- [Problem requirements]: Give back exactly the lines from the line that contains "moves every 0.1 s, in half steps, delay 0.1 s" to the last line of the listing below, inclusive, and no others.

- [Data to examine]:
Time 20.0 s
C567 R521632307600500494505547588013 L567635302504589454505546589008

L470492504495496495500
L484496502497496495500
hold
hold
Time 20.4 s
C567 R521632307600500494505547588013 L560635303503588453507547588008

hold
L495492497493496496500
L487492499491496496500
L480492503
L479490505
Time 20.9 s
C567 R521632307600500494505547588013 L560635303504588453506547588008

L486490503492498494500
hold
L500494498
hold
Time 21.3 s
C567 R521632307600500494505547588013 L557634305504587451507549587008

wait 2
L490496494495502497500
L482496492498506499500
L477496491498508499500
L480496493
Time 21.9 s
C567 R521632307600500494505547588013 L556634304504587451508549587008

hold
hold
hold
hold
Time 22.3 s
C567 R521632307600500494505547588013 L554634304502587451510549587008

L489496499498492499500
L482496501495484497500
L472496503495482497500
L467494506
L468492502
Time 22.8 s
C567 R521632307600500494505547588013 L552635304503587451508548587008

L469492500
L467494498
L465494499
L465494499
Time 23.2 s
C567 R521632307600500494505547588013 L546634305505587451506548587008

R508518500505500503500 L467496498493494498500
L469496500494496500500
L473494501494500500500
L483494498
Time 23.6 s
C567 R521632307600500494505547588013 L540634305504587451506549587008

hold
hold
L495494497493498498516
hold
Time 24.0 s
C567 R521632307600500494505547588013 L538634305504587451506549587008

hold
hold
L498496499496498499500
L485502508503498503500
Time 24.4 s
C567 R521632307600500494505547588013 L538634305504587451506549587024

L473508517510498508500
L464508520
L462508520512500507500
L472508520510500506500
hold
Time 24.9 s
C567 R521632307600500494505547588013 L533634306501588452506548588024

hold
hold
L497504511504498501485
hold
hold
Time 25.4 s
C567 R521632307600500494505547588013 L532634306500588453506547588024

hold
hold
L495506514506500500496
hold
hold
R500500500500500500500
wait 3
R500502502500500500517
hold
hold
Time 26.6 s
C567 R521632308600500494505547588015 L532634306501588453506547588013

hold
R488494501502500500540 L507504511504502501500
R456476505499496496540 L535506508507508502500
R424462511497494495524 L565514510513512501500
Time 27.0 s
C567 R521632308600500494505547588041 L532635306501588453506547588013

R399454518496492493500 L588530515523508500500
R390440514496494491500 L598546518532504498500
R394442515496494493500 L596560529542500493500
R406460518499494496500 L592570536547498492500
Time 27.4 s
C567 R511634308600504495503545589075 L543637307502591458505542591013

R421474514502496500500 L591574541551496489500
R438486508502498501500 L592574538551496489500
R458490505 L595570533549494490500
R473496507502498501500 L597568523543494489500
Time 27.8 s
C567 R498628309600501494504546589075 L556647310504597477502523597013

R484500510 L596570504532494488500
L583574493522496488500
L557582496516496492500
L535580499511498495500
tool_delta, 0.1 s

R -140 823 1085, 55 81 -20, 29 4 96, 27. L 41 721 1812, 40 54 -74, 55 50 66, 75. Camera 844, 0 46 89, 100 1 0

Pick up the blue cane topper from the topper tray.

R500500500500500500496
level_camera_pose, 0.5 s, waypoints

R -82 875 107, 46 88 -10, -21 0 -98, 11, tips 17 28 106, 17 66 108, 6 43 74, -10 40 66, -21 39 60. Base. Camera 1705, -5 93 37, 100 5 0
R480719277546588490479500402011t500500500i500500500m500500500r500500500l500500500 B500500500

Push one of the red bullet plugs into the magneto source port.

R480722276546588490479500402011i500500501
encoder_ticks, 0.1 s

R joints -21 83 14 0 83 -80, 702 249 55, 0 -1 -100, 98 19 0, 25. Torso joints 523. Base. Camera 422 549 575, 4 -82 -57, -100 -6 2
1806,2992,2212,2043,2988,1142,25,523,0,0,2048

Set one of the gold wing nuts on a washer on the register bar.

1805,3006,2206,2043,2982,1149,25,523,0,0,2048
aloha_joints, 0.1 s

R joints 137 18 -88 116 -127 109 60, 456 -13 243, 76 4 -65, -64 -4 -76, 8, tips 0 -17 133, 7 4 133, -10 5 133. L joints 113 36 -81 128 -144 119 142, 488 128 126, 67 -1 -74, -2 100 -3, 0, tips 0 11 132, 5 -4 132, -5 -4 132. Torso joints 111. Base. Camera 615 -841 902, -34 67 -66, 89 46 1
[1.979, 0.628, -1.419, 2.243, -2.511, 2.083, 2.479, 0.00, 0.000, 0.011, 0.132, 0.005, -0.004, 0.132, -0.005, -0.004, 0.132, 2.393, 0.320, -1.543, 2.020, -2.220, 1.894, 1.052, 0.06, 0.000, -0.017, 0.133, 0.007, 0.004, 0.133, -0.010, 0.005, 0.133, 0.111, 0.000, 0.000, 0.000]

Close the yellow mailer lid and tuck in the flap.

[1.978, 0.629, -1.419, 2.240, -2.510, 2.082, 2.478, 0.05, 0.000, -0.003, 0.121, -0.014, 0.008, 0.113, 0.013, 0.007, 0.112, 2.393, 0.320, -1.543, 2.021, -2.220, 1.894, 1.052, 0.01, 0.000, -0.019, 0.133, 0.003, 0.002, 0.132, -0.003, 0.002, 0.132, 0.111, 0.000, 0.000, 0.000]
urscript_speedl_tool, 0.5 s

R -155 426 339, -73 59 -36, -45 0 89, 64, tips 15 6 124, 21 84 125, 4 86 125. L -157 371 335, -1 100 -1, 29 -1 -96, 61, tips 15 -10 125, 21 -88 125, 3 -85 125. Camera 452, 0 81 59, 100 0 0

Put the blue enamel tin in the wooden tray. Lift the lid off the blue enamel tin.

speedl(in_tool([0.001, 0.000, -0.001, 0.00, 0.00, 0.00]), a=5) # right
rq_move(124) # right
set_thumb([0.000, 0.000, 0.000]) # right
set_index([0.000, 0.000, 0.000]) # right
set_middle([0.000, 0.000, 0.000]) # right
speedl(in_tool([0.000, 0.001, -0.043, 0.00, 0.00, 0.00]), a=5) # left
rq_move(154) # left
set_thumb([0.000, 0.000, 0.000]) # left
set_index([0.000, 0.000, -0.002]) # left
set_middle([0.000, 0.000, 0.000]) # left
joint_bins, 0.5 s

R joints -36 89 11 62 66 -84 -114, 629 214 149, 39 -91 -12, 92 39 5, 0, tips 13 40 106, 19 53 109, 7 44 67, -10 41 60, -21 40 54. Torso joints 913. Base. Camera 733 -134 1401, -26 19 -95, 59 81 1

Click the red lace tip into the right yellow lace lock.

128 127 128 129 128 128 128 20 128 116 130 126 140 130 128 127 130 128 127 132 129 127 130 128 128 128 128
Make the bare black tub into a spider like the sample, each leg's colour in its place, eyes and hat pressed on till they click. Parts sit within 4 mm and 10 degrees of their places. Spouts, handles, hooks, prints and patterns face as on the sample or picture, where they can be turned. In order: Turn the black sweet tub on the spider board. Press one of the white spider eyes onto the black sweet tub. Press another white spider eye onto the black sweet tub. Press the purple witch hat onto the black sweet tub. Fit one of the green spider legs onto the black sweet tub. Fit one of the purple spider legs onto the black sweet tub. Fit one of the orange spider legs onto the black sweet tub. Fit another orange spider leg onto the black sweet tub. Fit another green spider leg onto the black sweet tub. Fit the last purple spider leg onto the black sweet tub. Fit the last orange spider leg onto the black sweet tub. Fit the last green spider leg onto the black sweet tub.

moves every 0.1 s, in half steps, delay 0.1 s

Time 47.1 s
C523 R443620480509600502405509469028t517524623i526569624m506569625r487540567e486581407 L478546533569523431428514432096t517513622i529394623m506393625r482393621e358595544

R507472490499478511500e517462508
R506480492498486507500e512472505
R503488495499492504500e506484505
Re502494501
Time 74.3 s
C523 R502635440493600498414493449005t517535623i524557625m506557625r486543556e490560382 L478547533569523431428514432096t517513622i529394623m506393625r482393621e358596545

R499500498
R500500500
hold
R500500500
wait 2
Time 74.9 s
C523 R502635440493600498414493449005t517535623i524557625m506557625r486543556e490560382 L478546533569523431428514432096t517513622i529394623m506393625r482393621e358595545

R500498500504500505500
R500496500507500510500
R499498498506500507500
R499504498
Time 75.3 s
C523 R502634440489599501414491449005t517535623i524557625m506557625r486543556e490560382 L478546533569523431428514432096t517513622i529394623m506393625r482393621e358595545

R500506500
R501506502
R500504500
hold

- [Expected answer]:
moves every 0.1 s, in half steps, delay 0.1 s

Time 47.1 s
C523 R443620480509600502405509469028t517524623i526569624m506569625r487540567e486581407 L478546533569523431428514432096t517513622i529394623m506393625r482393621e358595544

R507472490499478511500e517462508
R506480492498486507500e512472505
R503488495499492504500e506484505
Re502494501
Time 74.3 s
C523 R502635440493600498414493449005t517535623i524557625m506557625r486543556e490560382 L478547533569523431428514432096t517513622i529394623m506393625r482393621e358596545

R499500498
R500500500
hold
R500500500
wait 2
Time 74.9 s
C523 R502635440493600498414493449005t517535623i524557625m506557625r486543556e490560382 L478546533569523431428514432096t517513622i529394623m506393625r482393621e358595545

R500498500504500505500
R500496500507500510500
R499498498506500507500
R499504498
Time 75.3 s
C523 R502634440489599501414491449005t517535623i524557625m506557625r486543556e490560382 L478546533569523431428514432096t517513622i529394623m506393625r482393621e358595545

R500506500
R501506502
R500504500
hold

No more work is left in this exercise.